Georgeta Radulescu, Ian C. Gauld, Germina Ilas, John C. Wagner
Nuclear Technology | Volume 188 | Number 2 | November 2014 | Pages 154-171
Technical Paper | Fuel Cycle and Management | doi.org/10.13182/NT13-154
Articles are hosted by Taylor and Francis Online.
This paper describes a depletion code validation approach for criticality safety analysis using burnup credit for actinide and fission product nuclides in spent nuclear fuel (SNF) compositions. The technical basis for determining the uncertainties in the calculated nuclide concentrations is comparison of calculations to available measurements obtained from destructive radiochemical assay of SNF samples. Probability distributions developed for the uncertainties in the calculated nuclide concentrations were applied to the SNF compositions of criticality safety analysis models by the use of a Monte Carlo uncertainty sampling method to determine bias and bias uncertainty in the effective neutron multiplication factor.
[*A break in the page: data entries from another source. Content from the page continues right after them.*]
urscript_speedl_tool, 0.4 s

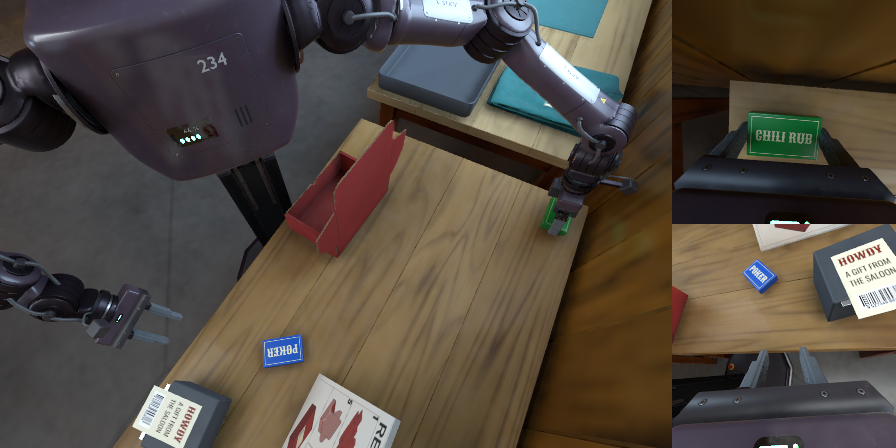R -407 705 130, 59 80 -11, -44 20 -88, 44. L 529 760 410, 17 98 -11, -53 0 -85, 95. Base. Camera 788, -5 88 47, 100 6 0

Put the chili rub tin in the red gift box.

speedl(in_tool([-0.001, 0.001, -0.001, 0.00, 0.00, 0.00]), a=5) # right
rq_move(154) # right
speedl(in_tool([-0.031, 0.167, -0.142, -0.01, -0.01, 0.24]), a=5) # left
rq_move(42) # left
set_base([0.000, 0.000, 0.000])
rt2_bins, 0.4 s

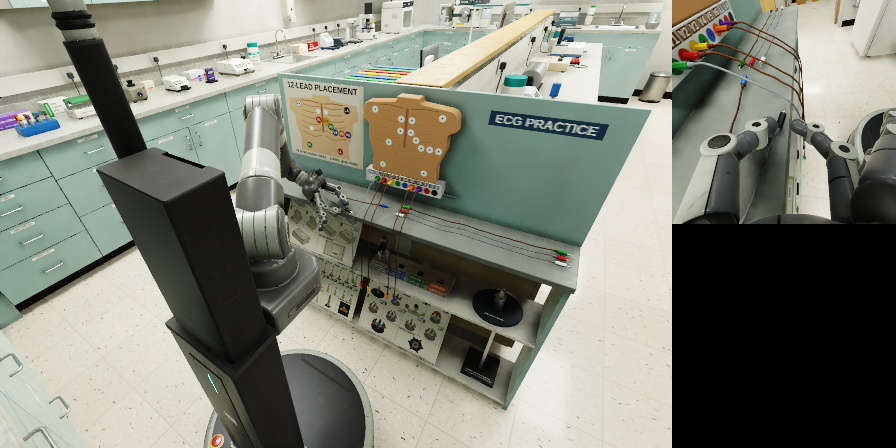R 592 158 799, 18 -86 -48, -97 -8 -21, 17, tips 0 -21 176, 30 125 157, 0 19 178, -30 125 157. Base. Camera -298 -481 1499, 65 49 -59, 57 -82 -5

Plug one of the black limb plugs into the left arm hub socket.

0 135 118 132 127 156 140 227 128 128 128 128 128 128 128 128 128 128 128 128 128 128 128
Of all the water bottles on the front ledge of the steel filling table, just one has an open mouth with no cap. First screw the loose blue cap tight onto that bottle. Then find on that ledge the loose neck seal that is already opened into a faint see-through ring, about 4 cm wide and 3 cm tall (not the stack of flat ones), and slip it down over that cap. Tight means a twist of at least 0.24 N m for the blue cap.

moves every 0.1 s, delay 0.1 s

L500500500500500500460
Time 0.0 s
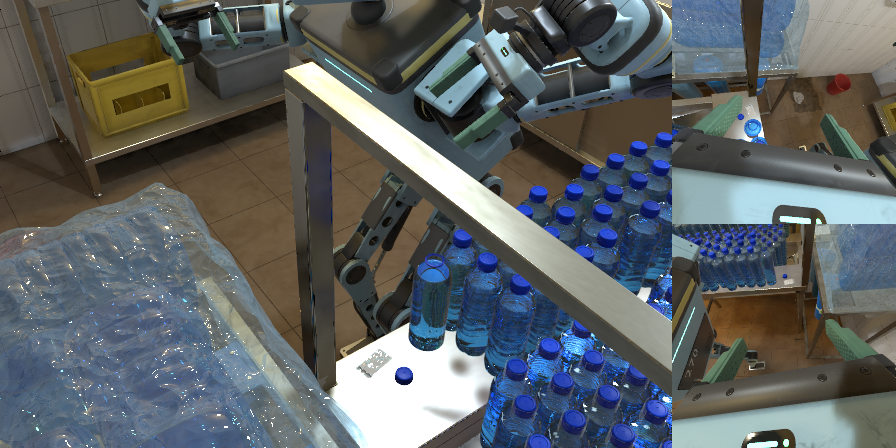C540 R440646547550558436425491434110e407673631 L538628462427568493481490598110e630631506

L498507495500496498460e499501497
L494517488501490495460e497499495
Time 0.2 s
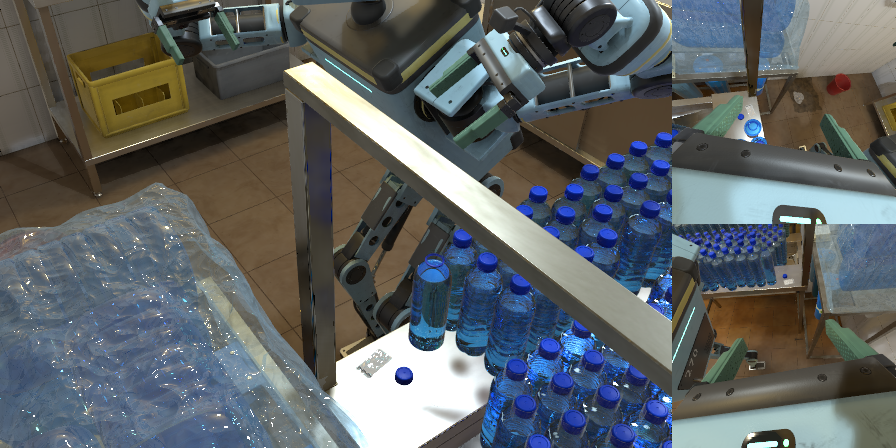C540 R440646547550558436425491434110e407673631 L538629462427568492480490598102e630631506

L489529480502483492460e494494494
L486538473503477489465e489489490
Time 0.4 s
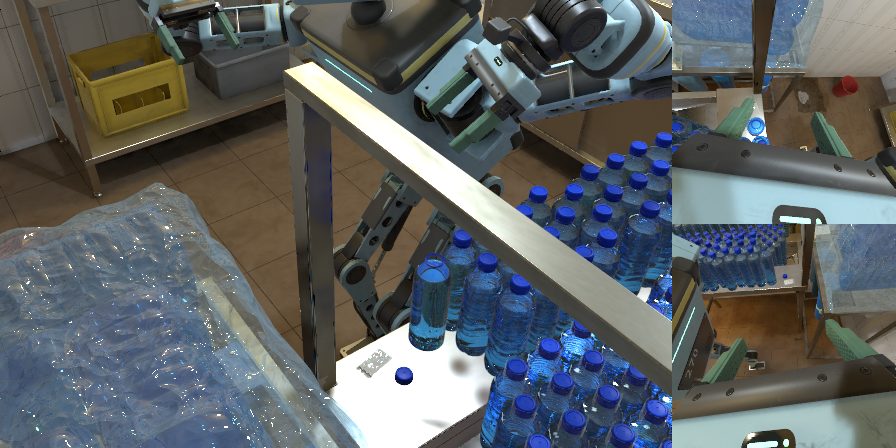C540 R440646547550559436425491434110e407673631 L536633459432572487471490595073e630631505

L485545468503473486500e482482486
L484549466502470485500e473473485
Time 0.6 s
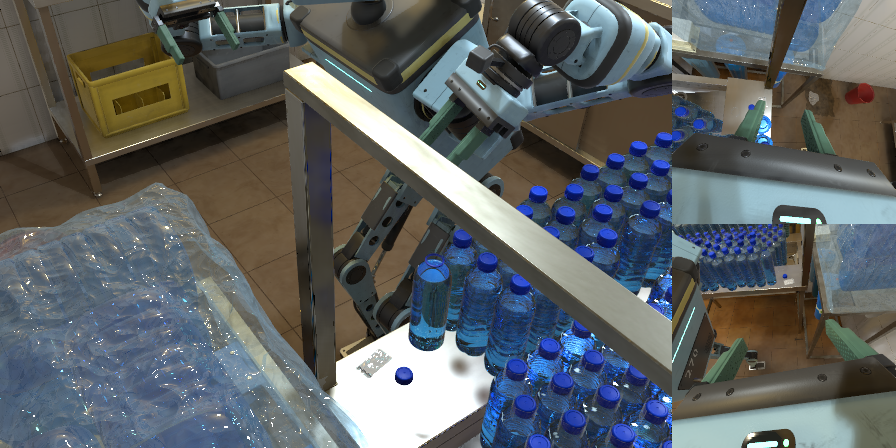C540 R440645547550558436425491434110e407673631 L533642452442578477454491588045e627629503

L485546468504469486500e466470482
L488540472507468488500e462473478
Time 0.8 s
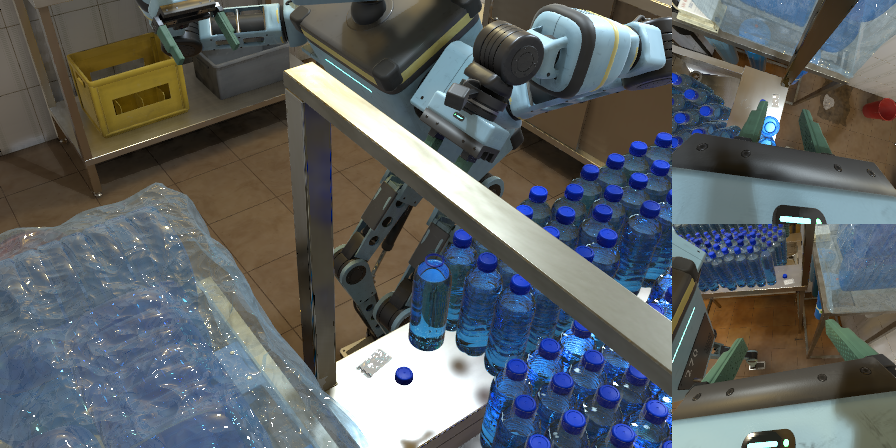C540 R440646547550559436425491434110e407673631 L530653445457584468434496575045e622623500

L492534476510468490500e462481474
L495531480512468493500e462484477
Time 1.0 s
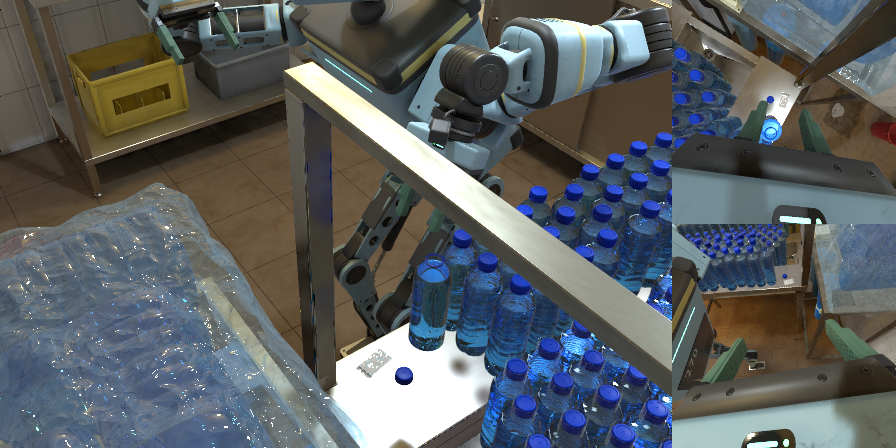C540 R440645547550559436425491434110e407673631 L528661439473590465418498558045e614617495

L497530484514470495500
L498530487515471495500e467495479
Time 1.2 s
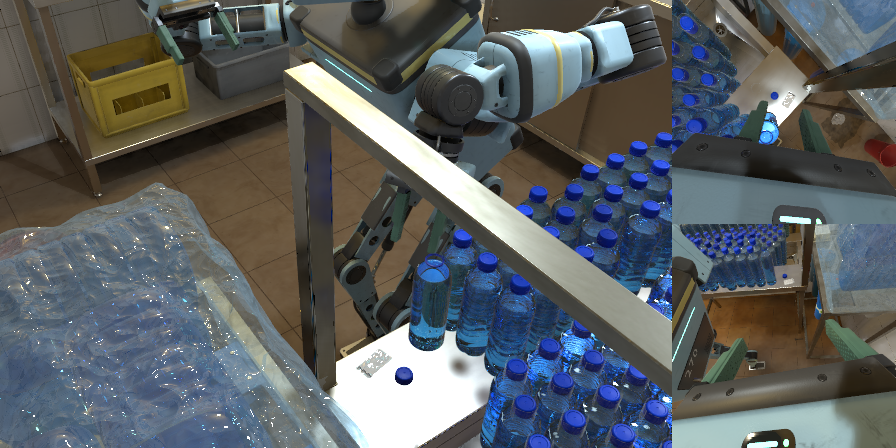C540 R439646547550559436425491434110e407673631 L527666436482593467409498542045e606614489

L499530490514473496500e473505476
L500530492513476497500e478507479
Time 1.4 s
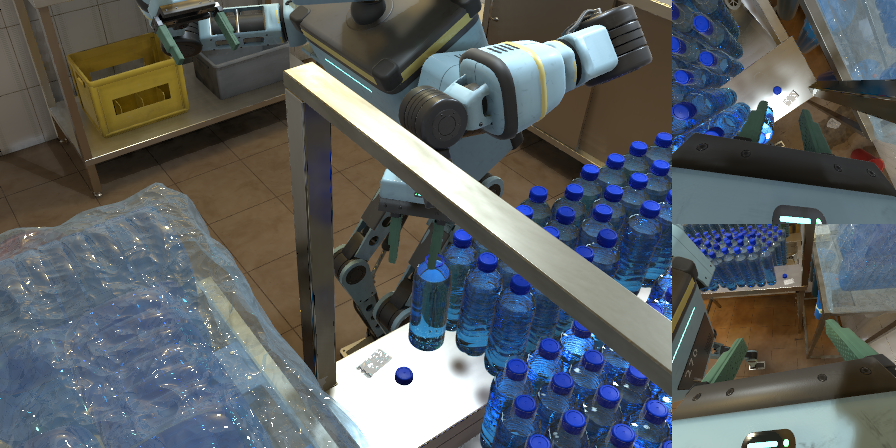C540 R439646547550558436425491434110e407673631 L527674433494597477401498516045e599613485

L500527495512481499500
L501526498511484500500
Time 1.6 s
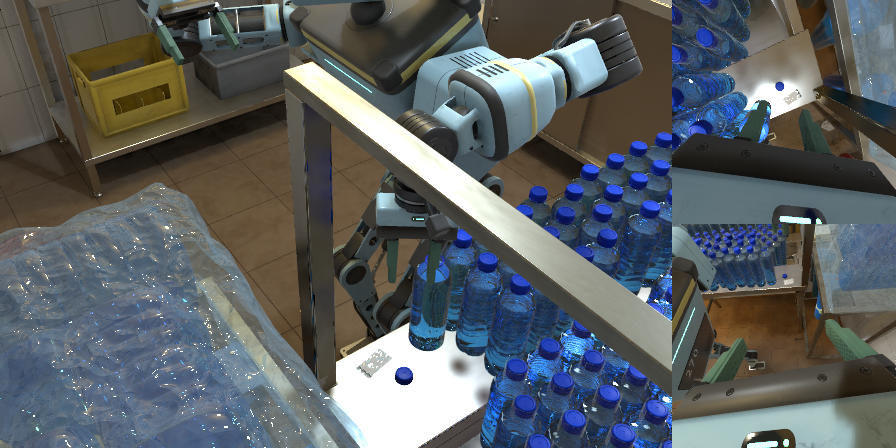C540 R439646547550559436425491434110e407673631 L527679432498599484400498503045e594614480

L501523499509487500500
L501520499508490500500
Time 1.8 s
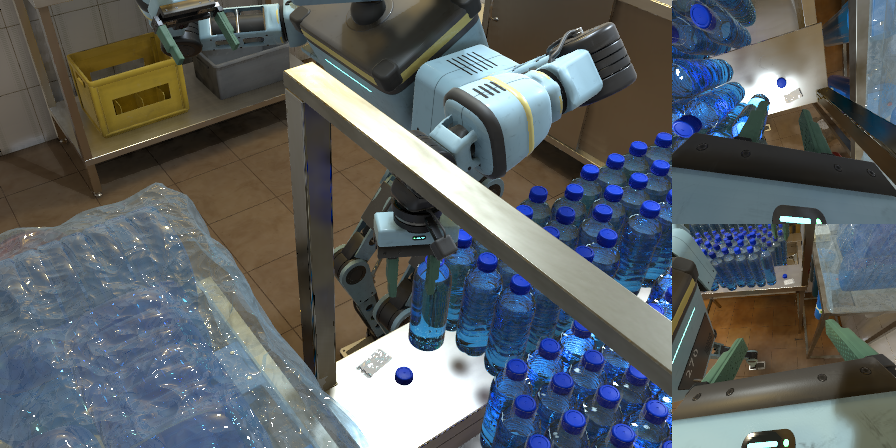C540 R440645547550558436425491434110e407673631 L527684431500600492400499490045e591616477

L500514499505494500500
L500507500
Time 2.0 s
Application of the Monte Carlo uncertainty sampling approach is demonstrated for representative criticality safety analysis models of pressurized water reactor spent fuel pool storage racks and transportation packages using burnup-dependent nuclide concentrations calculated with Standardized Computer Analyses for Licensing Evaluation (SCALE) 6.1 and the Evaluated Nuclear Data File/B (ENDF/B) Version VII nuclear data. The validation approach and results support a recent revision of the U.S. Nuclear Regulatory Commission Interim Staff Guidance (ISG)-8.